Alguns anos depois, voltando de mais um giro pela Europa, fiz meus exames de rotina. Todos os índices vitais, glicemia, colesterol, triglicérides, transaminases, excelentes. Levei-os feliz à minha nova médica. E confessei. Dra! Eu só não bebi no café da manhã. E assim mesmo, em alguns hotéis, não resisti ao champanhe que acompanhava o café.

- Agora, só depois dos exames, é que você diz isso?
- Exato, Dra!
- Bom, então acho que vou te prescrever uma viagem à Europa a cada dois meses.

O que me pareceu ser uma sábia prescrição. Quando vivia em Curitiba, encontrei um gastro, também católico, que ousou me afirmar sem nem ao menos enrubescer: a dose permissível de cerveja é meio copo de cerveja. Ora, Dr! Meio copo de cerveja não existe. Se existissem, os copos não seriam copos, mas meios copos. Alguns anos mais tarde, eu trabalhava aqui em casa e deixei a televisão ligada. Lá pelas tantas ouço um fragmento de frase: meio copo de cerveja. Só pode ser aquele cretino, pensei. Fui conferir. Era.

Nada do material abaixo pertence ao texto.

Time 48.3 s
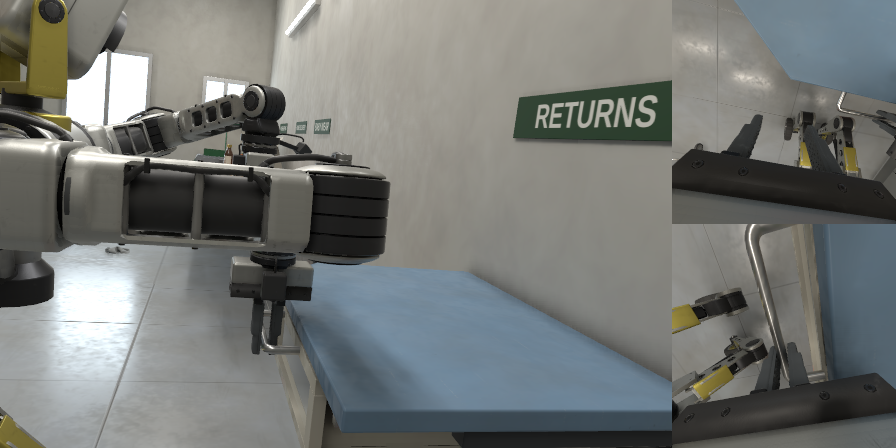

No Sírio-Libanês, me deparei com um técnico do aparelho de radioterapia que era testemunha de Jeová. Após uma sessão de radiação, eu o ouvi opinando sobre a Bíblia. Dizia umas bobagens sem fundamento algum, aquele papo furado de crente que carrega a Bíblia sob o sovaco e da Bíblia nada entende. Chamei-o às falas. A discussão foi longa. Acabei descobrindo que os testemunhas de Jeová mantém equipes em vários hospitais do país, para dar assistência aos pacientes que se recusam a transfusões de sangue. Essa gente deveria estar na cadeia.

Não, meu caro leitor. De médicos católicos – ou de qualquer outra religião – procuro manter distância. Considero inclusive que se alguém sai da universidade crendo nas coisas do Além, isto é a prova mais evidente de que a universidade fracassou.

Já um dentista católico, nenhuma objeção. Odontos não se metem na vida da gente.